Достоевский зачитывался криминальной хроникой всю жизнь. Чаще всего это была газета «Голос», которую он часто упоминает в «Дневнике писателя». Он анализировал преступления с точки зрения общественного смысла, а в обвиняемых видел прежде всего живых людей с горестями, тревогами, слабостями:
«Убийство, если только убивает не “Червонный валет”, — есть тяжелая и сложная вещь. Эти несколько дней нерешимости Каировой по приезде к ее любовнику его законной жены, это накипающее все более и более оскорбление, эта нарастающая с каждым часом обида (о, обидчица она, Каирова, я ведь не сошел еще с ума, но ведь тем и жальче, что она в падении своем не могла понимать даже, что она-то и есть обидчица, а видела и чувствовала совершенно обратное!) — и, наконец, этот последний час перед “подвигом”, ночью, на ступеньках лестницы, с бритвой в руках, которую купила накануне, — нет, все это довольно тяжело, особенно для такой беспорядочной и шатающейся души, как Каирова!»
В сентябре 1865 года в газете «Голос» публикуют отчет из зала суда, где слушается дело Герасима Чистова. Он пришел на квартиру к своим родственникам Дубровиным, когда тех не было дома, а все имущество осталось на попечении 62-летней кухарки Анны Фоминой. Он познакомился с ней за несколько недель до преступления, общался с ней, чтобы она с легкостью впустила его в квартиру. В день убийства у Фоминой гостила 65-летняя прачка Марья Михайлова. Чистов убил женщин топором, чтобы ограбить дом, пишет «Арзамас».
Эта криминальная история легла в основу романа Достоевского «Преступление и наказание»
Автор «Бесов» и «Братьев Карамазовых» устраивал ежедневные чаепития. Прежде чем сесть за работу, лично заваривал чай.
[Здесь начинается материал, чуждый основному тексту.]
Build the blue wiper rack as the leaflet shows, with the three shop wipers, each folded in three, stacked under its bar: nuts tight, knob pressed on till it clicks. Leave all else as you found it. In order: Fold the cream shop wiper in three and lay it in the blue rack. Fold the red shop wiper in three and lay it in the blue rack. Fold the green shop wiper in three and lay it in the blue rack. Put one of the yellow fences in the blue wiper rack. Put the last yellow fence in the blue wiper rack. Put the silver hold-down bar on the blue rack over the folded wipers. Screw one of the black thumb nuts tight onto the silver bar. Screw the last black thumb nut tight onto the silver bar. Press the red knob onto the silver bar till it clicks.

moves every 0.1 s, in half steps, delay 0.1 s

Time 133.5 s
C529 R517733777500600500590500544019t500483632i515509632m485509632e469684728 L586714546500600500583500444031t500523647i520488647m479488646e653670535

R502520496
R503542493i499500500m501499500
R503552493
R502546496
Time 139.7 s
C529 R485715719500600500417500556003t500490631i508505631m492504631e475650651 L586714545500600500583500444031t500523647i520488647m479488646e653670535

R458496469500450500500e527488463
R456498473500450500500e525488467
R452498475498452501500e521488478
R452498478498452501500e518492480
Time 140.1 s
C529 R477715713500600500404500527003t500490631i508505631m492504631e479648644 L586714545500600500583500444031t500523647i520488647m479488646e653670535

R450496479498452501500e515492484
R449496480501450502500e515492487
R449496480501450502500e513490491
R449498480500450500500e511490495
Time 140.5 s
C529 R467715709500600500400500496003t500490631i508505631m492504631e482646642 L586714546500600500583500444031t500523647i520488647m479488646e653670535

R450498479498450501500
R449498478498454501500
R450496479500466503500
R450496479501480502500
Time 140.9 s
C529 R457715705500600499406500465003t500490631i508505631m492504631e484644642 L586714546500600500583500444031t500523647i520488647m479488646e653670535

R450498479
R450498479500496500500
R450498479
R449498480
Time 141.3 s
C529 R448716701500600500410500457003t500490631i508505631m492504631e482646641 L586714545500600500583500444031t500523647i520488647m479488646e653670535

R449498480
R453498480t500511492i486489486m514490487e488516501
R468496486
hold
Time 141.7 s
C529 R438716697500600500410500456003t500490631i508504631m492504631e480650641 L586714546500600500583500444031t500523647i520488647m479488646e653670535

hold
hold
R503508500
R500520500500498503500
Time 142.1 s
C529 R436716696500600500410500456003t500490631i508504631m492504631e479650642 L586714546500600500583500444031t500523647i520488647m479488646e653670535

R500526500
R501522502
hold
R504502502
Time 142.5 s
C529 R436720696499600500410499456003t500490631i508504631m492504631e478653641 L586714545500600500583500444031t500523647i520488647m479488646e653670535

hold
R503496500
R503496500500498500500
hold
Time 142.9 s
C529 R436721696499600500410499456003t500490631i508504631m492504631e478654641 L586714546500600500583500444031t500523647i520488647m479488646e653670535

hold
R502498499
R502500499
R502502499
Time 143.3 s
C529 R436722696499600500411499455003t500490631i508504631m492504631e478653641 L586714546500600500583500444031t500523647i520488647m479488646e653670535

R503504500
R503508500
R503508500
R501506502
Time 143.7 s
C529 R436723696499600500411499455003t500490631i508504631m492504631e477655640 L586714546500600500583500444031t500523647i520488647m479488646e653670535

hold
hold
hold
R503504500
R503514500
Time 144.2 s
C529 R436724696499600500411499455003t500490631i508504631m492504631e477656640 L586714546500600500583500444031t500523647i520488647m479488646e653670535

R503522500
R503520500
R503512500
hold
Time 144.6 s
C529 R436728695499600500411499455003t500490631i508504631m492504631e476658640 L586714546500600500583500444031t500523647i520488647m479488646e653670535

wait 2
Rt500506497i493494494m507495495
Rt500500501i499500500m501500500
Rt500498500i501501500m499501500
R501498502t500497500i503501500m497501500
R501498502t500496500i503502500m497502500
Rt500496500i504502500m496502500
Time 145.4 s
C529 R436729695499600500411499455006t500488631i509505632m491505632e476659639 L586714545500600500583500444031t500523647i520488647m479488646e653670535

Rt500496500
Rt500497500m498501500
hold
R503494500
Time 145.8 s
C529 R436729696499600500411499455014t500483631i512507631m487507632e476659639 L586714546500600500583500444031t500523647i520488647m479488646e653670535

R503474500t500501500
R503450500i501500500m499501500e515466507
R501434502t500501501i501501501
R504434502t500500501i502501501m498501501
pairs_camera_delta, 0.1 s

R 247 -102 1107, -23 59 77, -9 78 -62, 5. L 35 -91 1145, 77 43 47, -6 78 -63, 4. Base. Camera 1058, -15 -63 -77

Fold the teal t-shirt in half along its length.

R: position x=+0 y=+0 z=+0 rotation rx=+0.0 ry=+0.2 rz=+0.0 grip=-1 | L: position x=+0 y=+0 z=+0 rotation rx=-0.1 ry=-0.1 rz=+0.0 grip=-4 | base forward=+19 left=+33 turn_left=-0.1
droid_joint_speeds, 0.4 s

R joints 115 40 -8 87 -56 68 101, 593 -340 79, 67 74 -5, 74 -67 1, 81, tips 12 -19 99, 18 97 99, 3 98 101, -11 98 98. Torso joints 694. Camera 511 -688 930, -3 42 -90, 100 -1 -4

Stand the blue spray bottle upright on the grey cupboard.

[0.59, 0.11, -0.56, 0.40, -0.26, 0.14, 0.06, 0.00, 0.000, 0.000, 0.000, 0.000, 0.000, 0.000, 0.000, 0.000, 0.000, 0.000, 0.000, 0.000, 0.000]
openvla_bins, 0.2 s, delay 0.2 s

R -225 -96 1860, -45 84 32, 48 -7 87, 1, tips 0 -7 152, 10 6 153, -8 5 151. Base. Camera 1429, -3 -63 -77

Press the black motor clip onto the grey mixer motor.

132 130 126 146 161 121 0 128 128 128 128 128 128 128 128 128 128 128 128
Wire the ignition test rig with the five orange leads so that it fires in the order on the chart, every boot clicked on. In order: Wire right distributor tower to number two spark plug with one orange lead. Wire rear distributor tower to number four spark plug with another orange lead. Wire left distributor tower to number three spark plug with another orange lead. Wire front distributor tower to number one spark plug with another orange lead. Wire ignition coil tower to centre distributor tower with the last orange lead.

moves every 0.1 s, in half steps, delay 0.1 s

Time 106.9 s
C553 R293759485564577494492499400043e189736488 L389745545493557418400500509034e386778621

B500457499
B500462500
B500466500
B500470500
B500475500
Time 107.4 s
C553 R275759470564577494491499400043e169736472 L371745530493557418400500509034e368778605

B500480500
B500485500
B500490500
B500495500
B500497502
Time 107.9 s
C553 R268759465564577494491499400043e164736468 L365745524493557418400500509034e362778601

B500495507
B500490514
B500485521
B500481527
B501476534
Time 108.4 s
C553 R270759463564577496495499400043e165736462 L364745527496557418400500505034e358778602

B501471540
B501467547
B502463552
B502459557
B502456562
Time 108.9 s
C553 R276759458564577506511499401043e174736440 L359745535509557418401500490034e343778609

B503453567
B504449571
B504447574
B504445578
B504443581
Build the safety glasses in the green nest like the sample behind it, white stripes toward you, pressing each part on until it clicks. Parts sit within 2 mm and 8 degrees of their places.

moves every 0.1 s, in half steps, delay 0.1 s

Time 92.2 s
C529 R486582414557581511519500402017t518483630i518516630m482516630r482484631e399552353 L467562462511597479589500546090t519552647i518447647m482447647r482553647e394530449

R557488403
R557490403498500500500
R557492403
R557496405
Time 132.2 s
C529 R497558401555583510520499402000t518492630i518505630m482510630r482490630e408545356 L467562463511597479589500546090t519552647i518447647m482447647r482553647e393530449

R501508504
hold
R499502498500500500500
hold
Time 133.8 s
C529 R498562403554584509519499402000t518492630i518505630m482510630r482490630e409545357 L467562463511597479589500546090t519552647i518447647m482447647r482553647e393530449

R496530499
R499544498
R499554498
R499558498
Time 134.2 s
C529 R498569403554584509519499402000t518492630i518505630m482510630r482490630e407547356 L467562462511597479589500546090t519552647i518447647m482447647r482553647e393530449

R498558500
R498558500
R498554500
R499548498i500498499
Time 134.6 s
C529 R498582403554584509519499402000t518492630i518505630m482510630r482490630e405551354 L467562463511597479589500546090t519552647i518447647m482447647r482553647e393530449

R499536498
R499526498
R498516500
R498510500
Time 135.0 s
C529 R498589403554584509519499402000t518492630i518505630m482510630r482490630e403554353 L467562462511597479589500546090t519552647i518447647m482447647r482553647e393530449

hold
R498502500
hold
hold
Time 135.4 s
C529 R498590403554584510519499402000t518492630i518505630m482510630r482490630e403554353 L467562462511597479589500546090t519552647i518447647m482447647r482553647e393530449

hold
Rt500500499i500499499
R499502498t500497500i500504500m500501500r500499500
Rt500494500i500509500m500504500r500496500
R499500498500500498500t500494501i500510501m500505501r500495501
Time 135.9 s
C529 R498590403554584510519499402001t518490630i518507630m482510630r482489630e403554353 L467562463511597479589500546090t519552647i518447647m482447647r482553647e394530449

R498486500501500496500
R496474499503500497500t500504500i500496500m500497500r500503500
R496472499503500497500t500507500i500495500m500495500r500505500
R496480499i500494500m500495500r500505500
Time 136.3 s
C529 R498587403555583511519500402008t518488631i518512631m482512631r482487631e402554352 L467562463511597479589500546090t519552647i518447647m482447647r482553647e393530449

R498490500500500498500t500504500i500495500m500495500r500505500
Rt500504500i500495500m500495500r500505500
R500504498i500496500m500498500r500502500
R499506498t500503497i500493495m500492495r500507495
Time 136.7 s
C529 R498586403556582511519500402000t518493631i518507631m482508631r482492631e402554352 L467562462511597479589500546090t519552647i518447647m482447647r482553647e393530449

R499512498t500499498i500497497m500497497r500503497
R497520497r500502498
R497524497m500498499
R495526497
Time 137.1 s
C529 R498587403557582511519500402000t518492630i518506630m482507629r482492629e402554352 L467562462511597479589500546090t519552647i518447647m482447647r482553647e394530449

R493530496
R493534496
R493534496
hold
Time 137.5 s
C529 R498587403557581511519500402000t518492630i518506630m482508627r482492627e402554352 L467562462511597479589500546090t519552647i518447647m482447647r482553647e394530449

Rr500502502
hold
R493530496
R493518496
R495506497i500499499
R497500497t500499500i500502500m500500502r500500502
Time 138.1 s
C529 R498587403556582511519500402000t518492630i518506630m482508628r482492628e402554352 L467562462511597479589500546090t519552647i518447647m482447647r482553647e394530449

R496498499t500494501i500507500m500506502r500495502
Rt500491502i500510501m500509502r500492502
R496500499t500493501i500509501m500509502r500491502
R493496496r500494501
Вспоминает Анна Григорьевна Достоевская:
«Заваривал чай, сначала споласкивал чайник горячею водой, клал 3 ложечки чаю (причем непременно требовал “свою” ложку, она так и называлась “папиной ложечкой”) и наливал лишь 1/3 чайника и закрывал салфеточкой; затем минуты через три дополнял чайник и тоже накрывал. И наливал чай лишь тогда, когда самовар переставал кипеть. Наливая себе чай, папа непременно смотрел на цвет чая, и ему случалось очень часто то добавлять чаю, то сливать в полоск<ательную> чашку чай и добавлять кипятком; часто случалось, что унесет стакан в свой кабинет и опять вернется, чтоб долить или разбавить чай. Уверял: “Нальешь чай, кажется хорош цветом, а принесешь в кабинет, цвет не тот”. Клал два куска сахару».
Всеволод Сергеевич Соловьев, друг Достоевского, рассказывает, что тот был сладкоежкой:
«— Постойте, голубчик! — часто говорил он, останавливаясь среди разговора.
Он подходил к своему маленькому шкафику, отворял его и вынимал различные сласти: жестянку с королевским черносливом, свежую пастилу, изюм, виноград. Он ставил все это на стол и усиленно приглашал хорошенько заняться этими вещами. Он был большой лакомка…»
Дочь писателя, Любовь Федоровна Достоевская, тоже упоминает о трепетном отношении отца к сладкому:
«Отец очень любил сладости; он всегда хранил в ящике книжного шкафа коробки с винными ягодами, финиками, орехами, изюмом и фруктовой пастилой, какую делают в России. Достоевский охотно ел их днем, а иногда и ночью. Этот “дастархан”, как называют закуску, подаваемую гостям на Востоке, был, как я думаю, единственной восточной привычкой, унаследованной Достоевским от его русских предков; возможно также, что все эти сладости были необходимы для его слабого организма».